Sobel filter implementation in Pygame is not detecting vertical edges but only horizontal ones

3 min read 28-08-2024
Sobel filter implementation in Pygame is not detecting vertical edges but only horizontal ones


Unveiling the Mystery: Why Your Sobel Filter Only Detects Horizontal Edges in Pygame

You're on the right track with your Sobel filter implementation in Pygame, but it seems there's a slight hiccup in the logic causing it to favor horizontal edges. Let's break down the issue and craft a solution.

Understanding the Sobel Filter

The Sobel filter is a fundamental edge detection algorithm in image processing. It works by calculating the gradient of the image intensity in both horizontal (Gx) and vertical (Gy) directions. Edges are typically found where these gradients are high.

The Bug in Your Code

The core issue lies in the calculation of Gx and Gy within your sobel function:

Gx = (imgmap[x-1][y + 1] + 2 * imgmap[x-1][y] * imgmap[x-1][y - 1]) - (imgmap[x+1][y + 1] + 2 * imgmap[x+1][y] * imgmap[x+1][y - 1])
Gy = (imgmap[x+1][y - 1] + 2 * imgmap[x+1][y] * imgmap[x+1][y + 1]) - (imgmap[x-1][y - 1] + 2 * imgmap[x-1][y] * imgmap[x-1][y + 1])

The problem is in the multiplication terms: 2 * imgmap[x-1][y] * imgmap[x-1][y - 1] and 2 * imgmap[x+1][y] * imgmap[x+1][y + 1]. This multiplication is not part of the standard Sobel operator. Instead, the Sobel filter uses weighted sums of neighboring pixel values.

The Correct Implementation

Here's the corrected sobel function with the standard Sobel operator applied:

def sobel(path: str, n: int):  # path to image, image scale
    img = pygame.image.load(path)
    img = pygame.transform.scale_by(img, n)
    img = greyscale(img)

    imgmap = [[] for _ in range(img.width)]

    for x in range(img.width):
        for y in range(img.height):
            imgmap[x].append(img.get_at((x, y)).b)

    for x in range(1, img.width - 1):
        for y in range(1, img.height - 1):
            Gx = (imgmap[x + 1][y - 1] + 2 * imgmap[x + 1][y] + imgmap[x + 1][y + 1]) - \
                 (imgmap[x - 1][y - 1] + 2 * imgmap[x - 1][y] + imgmap[x - 1][y + 1])
            Gy = (imgmap[x - 1][y + 1] + 2 * imgmap[x][y + 1] + imgmap[x + 1][y + 1]) - \
                 (imgmap[x - 1][y - 1] + 2 * imgmap[x][y - 1] + imgmap[x + 1][y - 1])

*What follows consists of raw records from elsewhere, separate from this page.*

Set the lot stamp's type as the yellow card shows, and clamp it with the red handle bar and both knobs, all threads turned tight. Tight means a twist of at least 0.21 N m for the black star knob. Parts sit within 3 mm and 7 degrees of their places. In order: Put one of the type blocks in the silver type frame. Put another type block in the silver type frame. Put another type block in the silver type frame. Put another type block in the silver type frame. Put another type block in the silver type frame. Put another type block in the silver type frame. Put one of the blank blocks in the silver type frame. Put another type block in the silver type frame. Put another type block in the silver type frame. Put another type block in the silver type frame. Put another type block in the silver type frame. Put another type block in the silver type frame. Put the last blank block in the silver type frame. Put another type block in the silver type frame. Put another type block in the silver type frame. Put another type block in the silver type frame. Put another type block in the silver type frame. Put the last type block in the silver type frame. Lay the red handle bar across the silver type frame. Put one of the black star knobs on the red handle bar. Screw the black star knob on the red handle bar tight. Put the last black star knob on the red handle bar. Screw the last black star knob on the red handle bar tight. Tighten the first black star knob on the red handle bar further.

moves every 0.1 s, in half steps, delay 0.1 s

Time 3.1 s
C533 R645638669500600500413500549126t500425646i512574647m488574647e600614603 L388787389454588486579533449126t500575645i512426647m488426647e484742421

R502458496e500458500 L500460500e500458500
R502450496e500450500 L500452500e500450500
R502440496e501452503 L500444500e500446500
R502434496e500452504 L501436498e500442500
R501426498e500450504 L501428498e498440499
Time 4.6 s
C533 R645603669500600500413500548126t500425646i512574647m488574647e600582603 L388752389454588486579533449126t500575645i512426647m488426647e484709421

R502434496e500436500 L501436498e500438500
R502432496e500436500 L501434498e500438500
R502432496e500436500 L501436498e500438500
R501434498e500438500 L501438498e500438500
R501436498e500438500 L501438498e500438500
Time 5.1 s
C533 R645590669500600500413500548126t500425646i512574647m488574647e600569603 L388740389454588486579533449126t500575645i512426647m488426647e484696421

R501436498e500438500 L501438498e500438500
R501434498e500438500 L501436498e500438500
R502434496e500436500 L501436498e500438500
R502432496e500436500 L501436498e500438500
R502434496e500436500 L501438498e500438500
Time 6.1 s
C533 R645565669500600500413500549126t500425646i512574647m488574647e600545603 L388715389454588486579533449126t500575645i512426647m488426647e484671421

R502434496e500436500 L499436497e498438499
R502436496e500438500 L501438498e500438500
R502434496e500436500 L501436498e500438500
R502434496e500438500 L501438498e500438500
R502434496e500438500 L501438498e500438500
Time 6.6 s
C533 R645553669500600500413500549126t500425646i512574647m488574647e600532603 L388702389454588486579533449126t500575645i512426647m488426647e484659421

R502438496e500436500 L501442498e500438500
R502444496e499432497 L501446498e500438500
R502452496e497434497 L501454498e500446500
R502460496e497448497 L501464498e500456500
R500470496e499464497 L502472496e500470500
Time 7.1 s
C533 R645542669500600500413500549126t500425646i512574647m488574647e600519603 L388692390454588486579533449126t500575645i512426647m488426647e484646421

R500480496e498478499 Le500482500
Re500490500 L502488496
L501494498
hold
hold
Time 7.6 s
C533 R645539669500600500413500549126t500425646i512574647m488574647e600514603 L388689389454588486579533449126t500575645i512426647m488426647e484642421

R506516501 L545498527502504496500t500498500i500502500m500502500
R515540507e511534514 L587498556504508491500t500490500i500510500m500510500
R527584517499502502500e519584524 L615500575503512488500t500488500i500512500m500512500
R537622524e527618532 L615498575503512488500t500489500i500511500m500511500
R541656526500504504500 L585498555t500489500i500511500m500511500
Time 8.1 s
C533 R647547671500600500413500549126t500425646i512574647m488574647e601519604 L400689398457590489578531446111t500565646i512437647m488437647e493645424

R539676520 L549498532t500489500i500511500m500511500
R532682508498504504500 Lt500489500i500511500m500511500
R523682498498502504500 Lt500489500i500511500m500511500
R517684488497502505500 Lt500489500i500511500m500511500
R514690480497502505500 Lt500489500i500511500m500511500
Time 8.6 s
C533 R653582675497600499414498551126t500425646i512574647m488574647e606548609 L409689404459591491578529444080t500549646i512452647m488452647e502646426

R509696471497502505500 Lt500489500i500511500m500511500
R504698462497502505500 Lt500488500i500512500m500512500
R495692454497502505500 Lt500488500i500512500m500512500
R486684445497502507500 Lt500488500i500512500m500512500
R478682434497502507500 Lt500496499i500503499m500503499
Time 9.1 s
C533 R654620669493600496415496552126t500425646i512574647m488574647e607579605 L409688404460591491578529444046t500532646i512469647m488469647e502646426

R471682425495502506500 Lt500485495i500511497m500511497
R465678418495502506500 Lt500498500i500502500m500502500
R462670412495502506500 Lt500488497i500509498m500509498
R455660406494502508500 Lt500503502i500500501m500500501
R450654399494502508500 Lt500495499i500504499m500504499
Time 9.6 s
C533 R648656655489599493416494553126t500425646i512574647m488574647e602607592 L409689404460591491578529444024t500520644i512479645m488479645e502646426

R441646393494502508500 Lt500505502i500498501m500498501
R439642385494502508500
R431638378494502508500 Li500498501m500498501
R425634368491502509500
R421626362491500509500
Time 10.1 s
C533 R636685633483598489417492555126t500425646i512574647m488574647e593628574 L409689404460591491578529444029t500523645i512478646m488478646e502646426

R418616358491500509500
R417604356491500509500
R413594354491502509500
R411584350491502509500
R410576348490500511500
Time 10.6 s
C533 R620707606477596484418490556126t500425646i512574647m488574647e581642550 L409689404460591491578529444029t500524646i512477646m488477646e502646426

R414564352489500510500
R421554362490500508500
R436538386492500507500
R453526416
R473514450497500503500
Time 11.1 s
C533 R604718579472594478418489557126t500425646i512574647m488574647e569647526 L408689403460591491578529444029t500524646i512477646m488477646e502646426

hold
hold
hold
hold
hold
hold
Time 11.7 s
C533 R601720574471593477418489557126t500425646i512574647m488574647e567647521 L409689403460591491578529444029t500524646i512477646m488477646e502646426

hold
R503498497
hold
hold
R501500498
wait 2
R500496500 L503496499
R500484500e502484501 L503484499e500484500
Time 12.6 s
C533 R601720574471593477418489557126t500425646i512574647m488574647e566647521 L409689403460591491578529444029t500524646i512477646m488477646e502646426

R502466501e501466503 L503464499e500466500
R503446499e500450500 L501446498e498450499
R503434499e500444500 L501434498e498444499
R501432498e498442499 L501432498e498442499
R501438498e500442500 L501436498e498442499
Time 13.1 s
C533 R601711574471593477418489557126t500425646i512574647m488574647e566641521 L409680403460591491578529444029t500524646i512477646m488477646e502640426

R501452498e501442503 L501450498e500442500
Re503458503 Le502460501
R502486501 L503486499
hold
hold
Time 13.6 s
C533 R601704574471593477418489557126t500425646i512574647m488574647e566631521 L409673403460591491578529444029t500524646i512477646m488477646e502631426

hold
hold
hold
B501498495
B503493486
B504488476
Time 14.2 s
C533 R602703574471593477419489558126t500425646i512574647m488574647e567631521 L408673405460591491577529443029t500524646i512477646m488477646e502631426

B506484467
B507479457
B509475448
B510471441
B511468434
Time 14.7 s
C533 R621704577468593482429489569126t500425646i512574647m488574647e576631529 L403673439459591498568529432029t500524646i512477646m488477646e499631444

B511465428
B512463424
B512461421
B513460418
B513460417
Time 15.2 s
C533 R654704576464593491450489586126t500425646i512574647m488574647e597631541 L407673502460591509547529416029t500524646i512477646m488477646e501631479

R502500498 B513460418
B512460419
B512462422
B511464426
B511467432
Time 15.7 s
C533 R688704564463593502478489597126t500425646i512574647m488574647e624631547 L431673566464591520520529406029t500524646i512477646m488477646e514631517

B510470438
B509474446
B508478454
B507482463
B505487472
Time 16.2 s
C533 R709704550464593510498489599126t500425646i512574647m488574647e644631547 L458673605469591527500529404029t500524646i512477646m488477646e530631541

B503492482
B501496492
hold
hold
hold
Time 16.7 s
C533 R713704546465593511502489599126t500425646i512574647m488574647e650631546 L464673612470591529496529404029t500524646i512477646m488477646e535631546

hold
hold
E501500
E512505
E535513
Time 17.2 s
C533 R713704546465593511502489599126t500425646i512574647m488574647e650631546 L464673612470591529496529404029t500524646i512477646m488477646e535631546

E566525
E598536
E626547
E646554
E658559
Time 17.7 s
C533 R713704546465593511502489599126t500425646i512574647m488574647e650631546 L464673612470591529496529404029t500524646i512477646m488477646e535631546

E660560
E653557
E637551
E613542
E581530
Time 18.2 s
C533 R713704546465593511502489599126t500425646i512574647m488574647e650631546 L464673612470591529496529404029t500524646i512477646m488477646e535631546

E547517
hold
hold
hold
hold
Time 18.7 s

            # Calculate the magnitude of the gradient
            gradient_magnitude = np.sqrt(Gx**2 + Gy**2)
            # Normalize the gradient magnitude to 0-255
            gradient_magnitude = int(gradient_magnitude * 255 / np.max(gradient_magnitude))

            if gradient_magnitude > 128:
                pygame.draw.rect(img, "#FF0000", (x, y, 1, 1))

    return img

Explanation:

  1. Correct Sobel Operator: The code now accurately calculates Gx and Gy using the standard Sobel kernel.
  2. Gradient Magnitude: We calculate the magnitude of the gradient using the Pythagorean theorem (gradient_magnitude = np.sqrt(Gx**2 + Gy**2)) to combine both horizontal and vertical contributions.
  3. Thresholding: To visually highlight edges, we apply a threshold. Any pixel with a gradient magnitude above 128 will be drawn in red, indicating a strong edge.

Key Improvements:

  • Accurate Gradient Calculation: The code now correctly computes the Sobel filter's gradient in both directions.
  • Robust Edge Detection: By using the gradient magnitude, the filter can detect edges regardless of their orientation.
  • Clearer Output: The thresholding ensures that only significant edges are marked, making the output easier to interpret.

Further Refinements:

  • Noise Reduction: Consider using a Gaussian blur before applying the Sobel filter to smooth out noise in your input image, leading to cleaner edge detection results.
  • Adaptive Threshold: Instead of a fixed threshold, you can use an adaptive thresholding technique, which adjusts the threshold based on local image characteristics.
  • Non-Maximum Suppression: This technique can further refine the edge map by thinning out spurious edges and enhancing the prominent ones.

Remember, edge detection is a versatile technique, and experimentation with different filters and parameters is key to achieving optimal results for your specific application.